This explains why and when "polyglot" formats are a bad idea.

Fixes #239.

There's some overlap between this and the preceding section, Resolving tension between interoperability and implementability. Do y'all think it's ok, or are there bits we could refactor together?

I'd also like to give an example of parsing divergence yielding security bugs, but I didn't have any readily available. Ideas?

Preview | Diff

This explains why and when "polyglot" formats are a bad idea.

annevk · 2025-03-07T07:33:00Z

index.bs

@@ -3488,6 +3505,52 @@ While the best path forward may be to choose not to specify the feature,
 there is the risk that some implementations
 may ship the feature as a nonstandard API.

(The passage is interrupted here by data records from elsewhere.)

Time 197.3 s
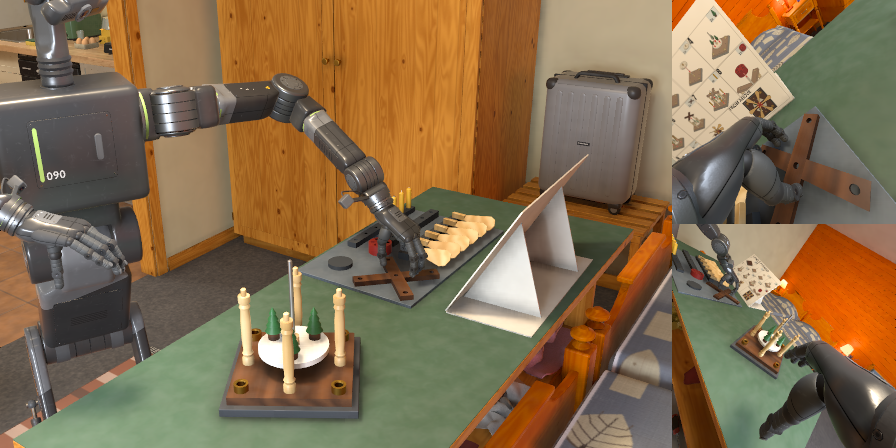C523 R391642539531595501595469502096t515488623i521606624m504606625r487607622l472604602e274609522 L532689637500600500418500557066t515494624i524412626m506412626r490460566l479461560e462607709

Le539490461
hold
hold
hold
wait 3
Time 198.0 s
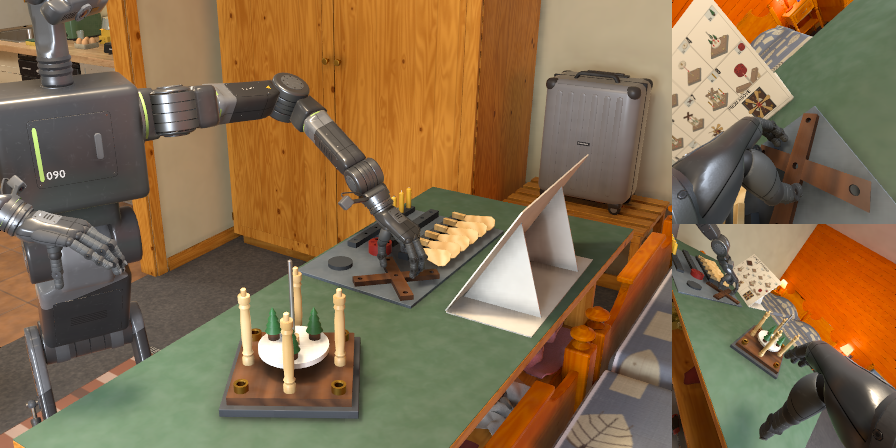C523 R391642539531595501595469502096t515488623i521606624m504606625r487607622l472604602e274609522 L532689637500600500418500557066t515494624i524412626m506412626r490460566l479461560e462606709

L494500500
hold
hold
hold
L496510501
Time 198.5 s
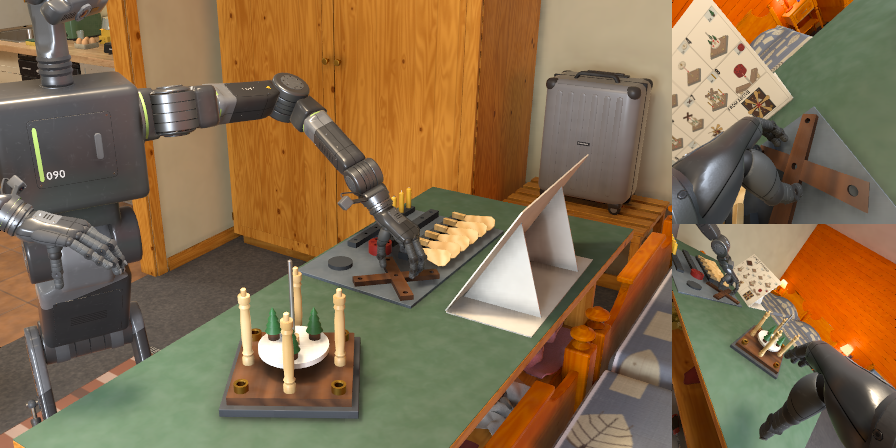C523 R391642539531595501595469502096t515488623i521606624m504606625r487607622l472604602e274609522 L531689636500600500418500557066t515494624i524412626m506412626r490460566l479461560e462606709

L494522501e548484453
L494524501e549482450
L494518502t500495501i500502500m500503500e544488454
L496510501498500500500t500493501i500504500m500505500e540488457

+<h3 id="multiple-algorithms">Write only one algorithm to accomplish a task</h3>


Maybe "goal" instead of "task"? This immediately made me think of the event loop.

martinthomson · 2025-03-07T08:55:38Z

index.bs

+
+When specifying how to accomplish a task, write a single algorithm to do it,
+instead of letting implementers pick between multiple algorithms.
+It is very difficult to ensure that


Suggested change

It is very difficult to ensure that

It is very difficult to ensure that

martinthomson · 2025-03-07T08:56:42Z

index.bs

+two different algorithms produce the same results in all cases,
+and doing so is rarely worth the cost.
+
+Multiple algorithms seem particularly tempting when defining


I don’t think that you need this paragraphs as long as an example mentions a file format.

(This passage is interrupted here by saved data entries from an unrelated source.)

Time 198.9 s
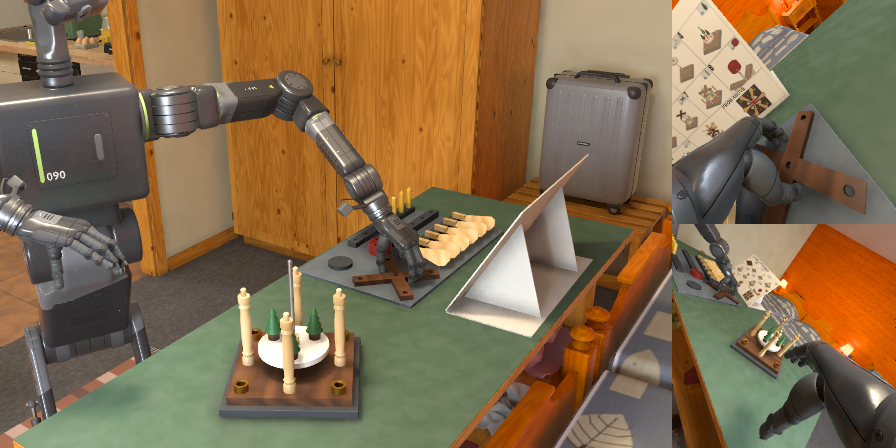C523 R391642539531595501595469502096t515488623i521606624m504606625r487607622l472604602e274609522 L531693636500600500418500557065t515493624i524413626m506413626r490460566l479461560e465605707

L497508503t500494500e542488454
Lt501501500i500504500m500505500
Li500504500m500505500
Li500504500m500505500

martinthomson · 2025-03-07T08:57:29Z

index.bs

+using either the [[HTML#the-xhtml-syntax|XHTML parsing]]
+or [[HTML#syntax|HTML parsing]] algorithm.
+Authors who tried to use this syntax tended to produce documents
+that actually only worked with one of the two parsers.


Suggested change

that actually only worked with one of the two parsers.

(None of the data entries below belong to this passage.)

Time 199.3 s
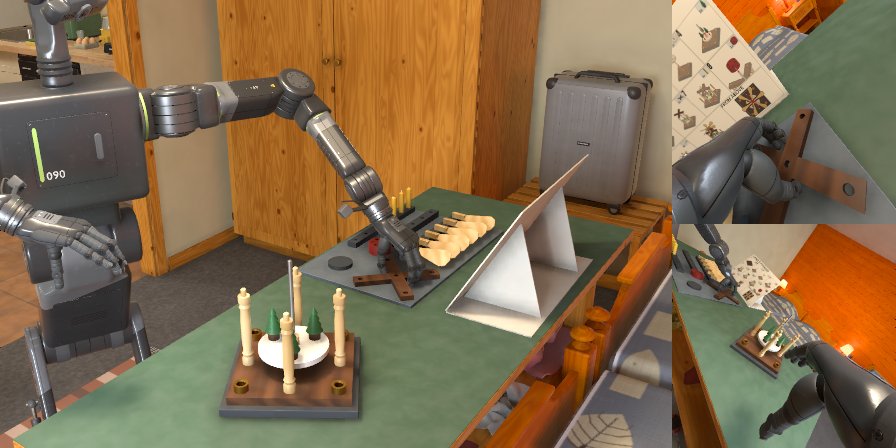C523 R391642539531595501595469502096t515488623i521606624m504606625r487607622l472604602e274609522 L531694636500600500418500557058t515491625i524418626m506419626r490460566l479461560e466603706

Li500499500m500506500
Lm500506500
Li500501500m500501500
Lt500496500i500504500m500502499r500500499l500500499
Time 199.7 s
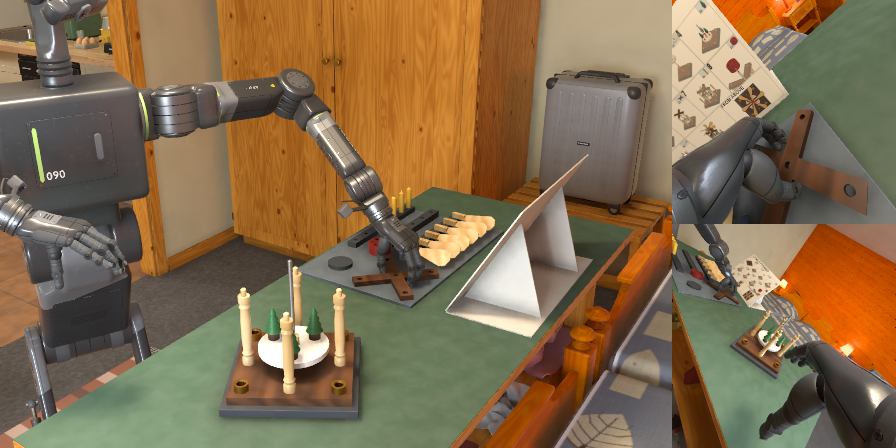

that only worked with one of the two parsers.

martinthomson · 2025-03-07T09:01:31Z

index.bs

+
+Note: While [[rfc6838#section-6|structured suffixes]] define that
+a document can be parsed in two different ways,
+they do not violate this rule because the results have different data models.


Isn’t the real difference here that the suffix parsing produces an intermediate result?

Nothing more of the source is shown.